Credit:  Christine Peterson, for the Star-Tribune | January 24, 2021 | trib.com ~~

Big game, in general, don’t like being around humans.

Sure, we all see mule deer in our rose gardens, moose under apple trees and pronghorn gathered on golf courses, but the bulk of Wyoming’s ungulates would rather not be around people or their moving vehicles.

Determining just how much big game avoid human infrastructure – oil and gas wells, wind turbines, roads and highways – is another story.

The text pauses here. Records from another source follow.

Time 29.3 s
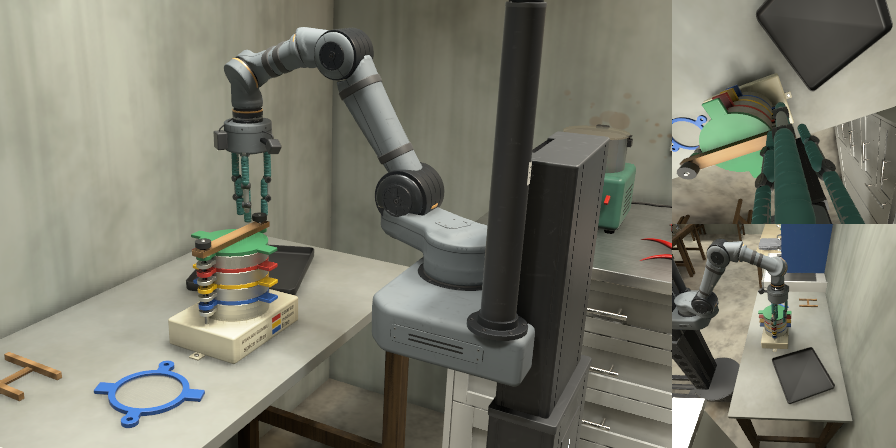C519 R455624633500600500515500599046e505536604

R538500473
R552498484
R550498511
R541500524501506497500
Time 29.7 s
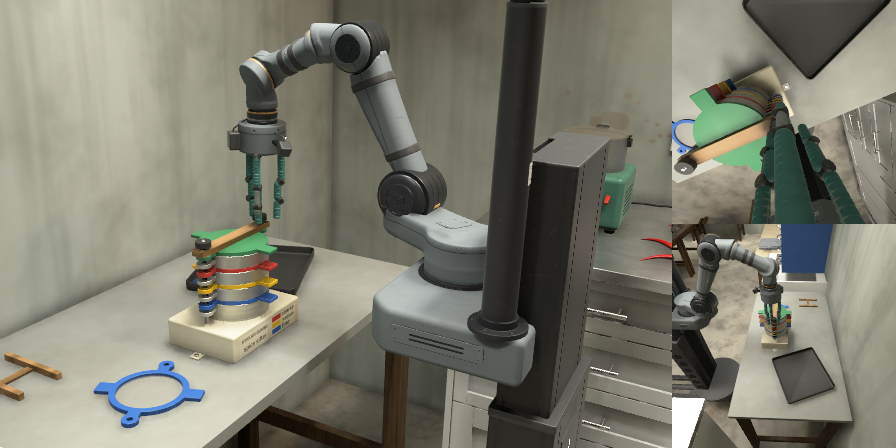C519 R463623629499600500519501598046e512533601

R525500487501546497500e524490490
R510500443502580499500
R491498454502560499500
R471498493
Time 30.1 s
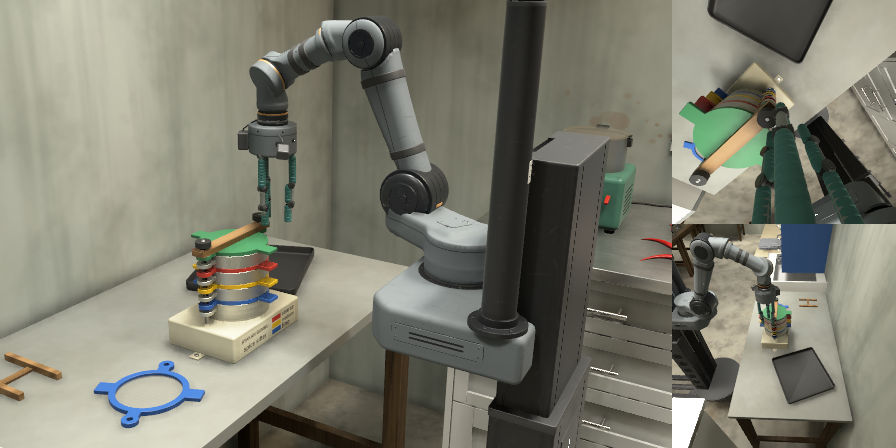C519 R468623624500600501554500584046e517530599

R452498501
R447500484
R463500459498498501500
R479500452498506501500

It’s a question University of Wyoming professor Jeffrey Beck and others set out to understand in 2010 with a study of one of the world’s largest pronghorn herds living near wind turbines in Shirley Basin northwest of Laramie. The results from his three-year study, paid for by PacifiCorp, were published in early 2020, and showed that pronghorn did not, in fact, like being around wind turbines in winter.

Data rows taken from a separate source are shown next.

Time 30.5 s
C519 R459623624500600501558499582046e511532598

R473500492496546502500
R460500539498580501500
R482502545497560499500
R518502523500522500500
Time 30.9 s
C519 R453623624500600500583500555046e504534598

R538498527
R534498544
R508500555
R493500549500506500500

But Beck and others could not determine the exact physical toll that aversion has on pronghorn.

So in 2018, the Wyoming Game and Fish Department, the USGS Cooperative Fish and Wildlife Unit at the University of Wyoming and Invenergy, then PacifiCorp, paid for a six-year study looking more in depth at the question of what impact wind turbines have on pronghorn, both in the winter and summer. With three years of the study done, coop director Matthew Kauffman can offer a few clues.

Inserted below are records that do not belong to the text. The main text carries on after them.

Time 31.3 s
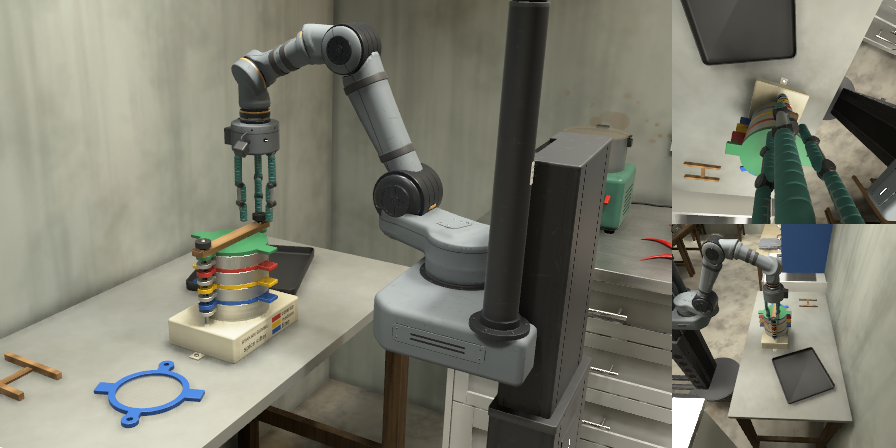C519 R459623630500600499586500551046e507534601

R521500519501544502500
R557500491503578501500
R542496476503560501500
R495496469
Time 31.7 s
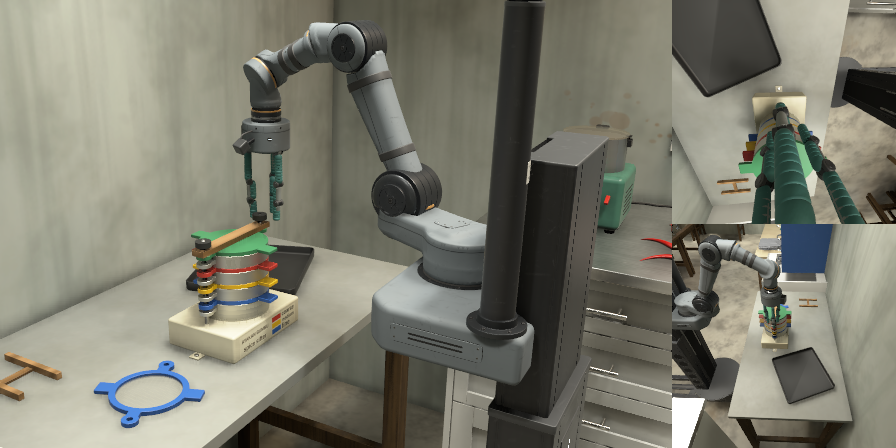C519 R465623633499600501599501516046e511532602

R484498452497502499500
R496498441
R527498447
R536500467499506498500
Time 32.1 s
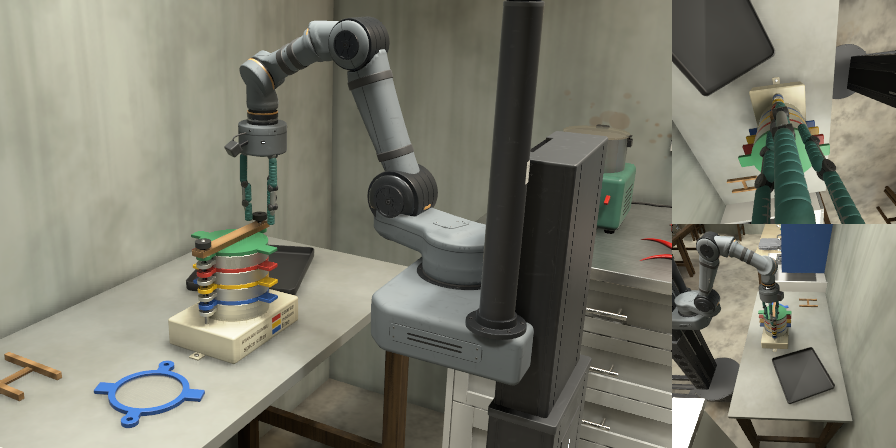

First, wind turbines do displace pronghorn, which in return lose valuable food especially in winter months. Second, and maybe even more importantly, more than a decade of animal tracking data shows it’s possible to site wind turbines in places that have less of an effect on Wyoming’s speedgoats in a way that still allows for wind development.

“We know there is a negative effect, and we would fully expect that to translate that animals don’t eat as much, they don’t put on as much fat, they don’t survive the winter as well and have as many young, all of those are logical,” Kauffman said. “But our methods end up being somewhat crude when we try to connect that to reduced survival or population growth. They’re small incremental changes. And that’s one of the challenges we’re trying to overcome in a six-year study.”

It’s with Beck and others’ research that groups like Wyoming Energy Forum, a newly formed organization of landowners, environmentalists and concerned citizens, is asking Wyoming to pause and consider the impacts of permitting and building some of the nation’s largest wind farms.

“What we want to do is get people to think about this more holistically,” said Dan Neal, the Wyoming Energy Forum’s acting community outreach coordinator, “and think about where these wind farms should be allowed.”

Unpredictable pronghorn

The concept that energy development harms wildlife is not new. Research published in 2017 by pioneering wildlife migration scientist Hall Sawyer pinned down an exact amount for mule deer in western Wyoming. His results were staggering. Mule deer in the area dropped by 36% as oil and gas fields developed.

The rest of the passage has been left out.